Condition Intervention Phase
Spinal Stenosis
Low Back Pain
Procedure: Epidural steroid with local anesthetic injection
Procedure: Epidural local anesthetic injection
Phase 4

Study Type: Interventional
Study Design: Allocation: Randomized
Endpoint Classification: Efficacy Study
Intervention Model: Crossover Assignment
Masking: Double Blind (Subject, Investigator, Outcomes Assessor)
Primary Purpose: Treatment
Official Title: Multicenter Randomized Controlled Trial of Epidural Steroid Injections for Spinal Stenosis in Persons 65 and Older

Resource links provided by NLM:


Further study details as provided by University of Washington:

Primary Outcome Measures:
  • Roland Morris [ Time Frame: 6 weeks ] [ Designated as safety issue: No ]
    The primary outcome measure will be back specific functional status, measured by the Roland Scale at 6 weeks. Our primary analysis will be a simple 2-group comparison of the mean Roland score as an evaluation of the short-term efficacy of epidural steroid injection.


Secondary Outcome Measures:
  • Pain Numeric Rating Scale [ Time Frame: 6 weeks ] [ Designated as safety issue: No ]

Estimated Enrollment: 400
Study Start Date: April 2011
Estimated Study Completion Date: September 2013
Estimated Primary Completion Date: September 2013 (Final data collection date for primary outcome measure)
Arms Assigned Interventions
Experimental: Epidural Steroid injection
Epidural steroid injectate will be 2cc of .25 - 1% lidocaine followed by 1-3 cc of 40 mg/cc Kenalog (i.e. 40-120 mg Kenalog) or an equivalent steroid medication (depo-medrol 60-120 mg, betamethasone 6-12 mg or dexamethasone 8-10 mg) in an opaque syringe.
Procedure: Epidural steroid with local anesthetic injection
Epidural steroid injectate will be 2cc of 1% lidocaine followed by 1-3 cc of 40 mg/cc Kenalog (i.e. 40-120 mg Kenalog) or an equivalent steroid medication (depo-medrol 60-120 mg, betamethasone 6-12 mg or dexamethasone 8-10 mg) in an opaque syringe.
Active Comparator: Epidural local anesthetic injection
Epidural injectate will be 2cc of .25-1% lidocaine followed by 1-3cc of 1% lidocaine in an opaque syringe.
Procedure: Epidural local anesthetic injection
Epidural injectate will be 2cc of .25-1% lidocaine followed by 1-3cc of 1% lidocaine in an opaque syringe.

Detailed Description:

Lumbar spinal stenosis is one of the most common causes of low back pain in the elderly and can lead to significant disability. The symptoms of spinal stenosis range from low back pain to neurogenic claudication with lower extremity pain, weakness and/or sensory changes related to activities. As spinal stenosis can affect the central canal as well as the lateral recesses and intervertebral foramen variably, symptoms can involve single or multiple myotomes and dermatomes. Since the causes of spinal stenosis are most frequently degenerative changes, the symptoms of spinal stenosis often, but not always, worsen over time. Despite the prevalence of spinal stenosis, treatment of spinal stenosis remains somewhat controversial. Common treatments include conservative measures such as non-steroidal anti-inflammatories (NSAIDS), activity modification and physical therapy as well as more invasive treatments such as epidural steroid injections and surgery. Although surgery has been demonstrated to provide some benefit to many individuals with spinal stenosis, ESI are being used with increasing frequency as a less invasive, potentially more cost effective and safer treatment for spinal stenosis. However, there is a lack of data to demonstrate the effectiveness and safety of epidural steroid injections for spinal stenosis, particularly in the older adults.

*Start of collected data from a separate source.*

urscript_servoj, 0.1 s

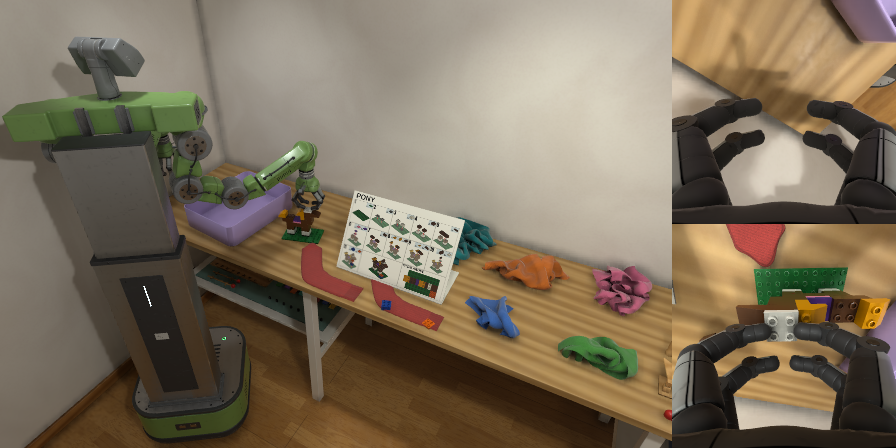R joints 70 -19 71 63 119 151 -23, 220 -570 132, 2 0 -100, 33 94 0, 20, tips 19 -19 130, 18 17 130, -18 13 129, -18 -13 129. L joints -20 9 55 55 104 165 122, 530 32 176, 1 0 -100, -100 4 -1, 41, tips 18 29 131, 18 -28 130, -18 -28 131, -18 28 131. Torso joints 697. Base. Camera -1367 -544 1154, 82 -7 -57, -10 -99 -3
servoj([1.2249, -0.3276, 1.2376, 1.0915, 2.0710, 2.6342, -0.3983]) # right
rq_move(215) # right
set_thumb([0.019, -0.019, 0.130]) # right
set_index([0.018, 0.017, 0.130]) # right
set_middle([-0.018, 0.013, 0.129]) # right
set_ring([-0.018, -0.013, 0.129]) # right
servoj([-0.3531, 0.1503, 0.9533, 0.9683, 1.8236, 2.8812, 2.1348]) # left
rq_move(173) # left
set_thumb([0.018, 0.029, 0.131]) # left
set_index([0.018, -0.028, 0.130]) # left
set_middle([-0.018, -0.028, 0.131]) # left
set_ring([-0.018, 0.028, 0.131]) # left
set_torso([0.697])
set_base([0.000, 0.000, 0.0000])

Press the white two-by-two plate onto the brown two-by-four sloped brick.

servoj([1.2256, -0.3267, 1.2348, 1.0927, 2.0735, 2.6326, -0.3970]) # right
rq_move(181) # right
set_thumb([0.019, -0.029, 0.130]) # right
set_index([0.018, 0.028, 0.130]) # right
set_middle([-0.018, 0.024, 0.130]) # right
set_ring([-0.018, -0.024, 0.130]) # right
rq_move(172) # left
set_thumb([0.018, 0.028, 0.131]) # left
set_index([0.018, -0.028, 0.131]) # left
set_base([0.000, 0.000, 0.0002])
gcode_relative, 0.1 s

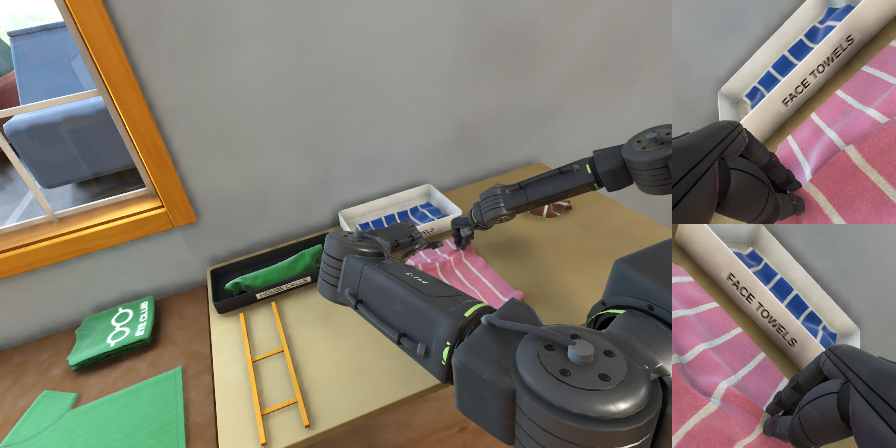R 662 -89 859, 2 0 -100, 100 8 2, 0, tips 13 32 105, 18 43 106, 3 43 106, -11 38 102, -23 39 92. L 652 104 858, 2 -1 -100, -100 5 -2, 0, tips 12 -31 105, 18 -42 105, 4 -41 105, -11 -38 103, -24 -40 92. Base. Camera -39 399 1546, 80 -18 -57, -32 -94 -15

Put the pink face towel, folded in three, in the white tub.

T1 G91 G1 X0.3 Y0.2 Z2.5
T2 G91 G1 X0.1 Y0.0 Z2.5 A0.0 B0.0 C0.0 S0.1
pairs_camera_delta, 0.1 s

Because of the compelling need for effective therapy for patients suffering from spinal stenosis and because epidural steroid injections are rapidly becoming standard of care for treating these patients - even in the absence of compelling clinical evidence - we are conducting a randomized, controlled trial in order to test the hypothesis that lumbar epidural steroid injections improve functional status and pain associated with spinal stenosis. The main objective of the study is to conduct a blinded, randomized controlled trial (RCT) in elderly patients with spinal stenosis to test if the effectiveness of epidural steroid injections (ESI) plus local anesthetic (LA) is greater than LA alone.

  Eligibility

Ages Eligible for Study:   50 Years and older
Genders Eligible for Study:   Both
Accepts Healthy Volunteers:   No
Criteria

Inclusion Criteria:

  1. Pain in the low back, buttock, and/or lower extremity (pain NRS>5) with standing, walking and/or spinal extension (buttock/leg>back pain).
  2. Modified Roland-Morris score of at least 7.
  3. Mild-severe lumbar central canal spinal stenosis (Boden et al. criteria18) identified by MRI or CT scan.
  4. Lower extremity symptoms consistent with neurogenic claudication.
  5. Must be able to read English and complete the assessment instruments.
  6. Age 50 or older.

Exclusion Criteria:

  1. Cognitive impairment that renders the patient unable to give informed consent or provide accurate data.
  2. Clinical co-morbidities that could interfere with the collection of data concerning pain and function.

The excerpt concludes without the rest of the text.